1.3 Mirror neurons cannot facilitate sign learning

So far, my point has been to agree that the discovery of mirror neurons is a step forward in our understanding of the evolution of human language. I have given a rough characterization in neural terms of the two ends of the Saussurean sign arguments, the sound and the meaning, before even considering the bidirectional relation between them. We might express the Saussurean sign in neural terms as in Figure 2:


Figure 2: A Saussurean sign represented in neural terms.

But what, in neural terms, might the bidirectional relation between the concept and the sound image be? The well known `arbitrariness of the sign' implies that in the general case there is no overlap between the neurons involved in the representation of the meaning and those involved in the representation of the sound. The pronunciation of the word `apple' bears no resemblance whatsoever, in sensory or motor affordances, to apples. The prelinguistic child may well have a fairly solid concept of the category APPLE, being able to interact in appropriate ways with apples. This concept, of course, involves some neurons. And the child, as argued above, can also represent the sound image of the word `apple', also using neurons, of course. But before the learning of the sound-meaning connection, there is no pre-established overlap between the neurons involved in the concept and the neurons involved in the sound image. This holds generally for all words except for marginal onomatopeic words. So mirror neurons cannot be seen as helping to account for the extreme facility shown by humans in learning the vocabulary of their native language.

There can be no doubt that the extreme facility for learning arbitrary sound-meaning mappings is a specifically human trait. Although trained apes can acquire vocabularies of a few hundred symbols, this is often achieved only with quite laborious training. Even when the learning is somewhat spontaneous, as in Kanzi's case (Lyn and Savage-Rumbaugh, 2000; Savage-Rumbaugh et al., 1986), the ape's eventual vocabulary is orders of magnitude smaller than an adult human's. Adult humans typically have vocabularies in the tens of thousands. The process of a human infant's acquisition of vocabulary has been labelled `fast mapping' (Carey, 1978; Carey and Bartlett, 1978), reflecting the fact that astonishingly few exposures (sometimes just one!) are needed to learn a word and its meaning. And, as argued above, it cannot be the case that pre-existing mirror neurons facilitate this process.

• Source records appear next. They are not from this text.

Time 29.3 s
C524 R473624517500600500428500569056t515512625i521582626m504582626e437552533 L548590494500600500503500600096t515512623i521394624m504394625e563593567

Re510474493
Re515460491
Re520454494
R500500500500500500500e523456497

2. Mirror-neuron-like structures are probably common

This section will argue that a wide range of animal behaviours probably involve arrangements more or less like mirror neurons, depending on how far one is prepared to stretch the term. It will become apparent that a natural definition of `mirror neuron' should be somewhat elastic or fuzzy. It is useful to regard mirror neurons as constituting a fuzzy set, rather than a precisely defined class. There are prototypical, clear central cases of mirror-neuron-like arrangements, and there are cases partially resembling them in relevant ways.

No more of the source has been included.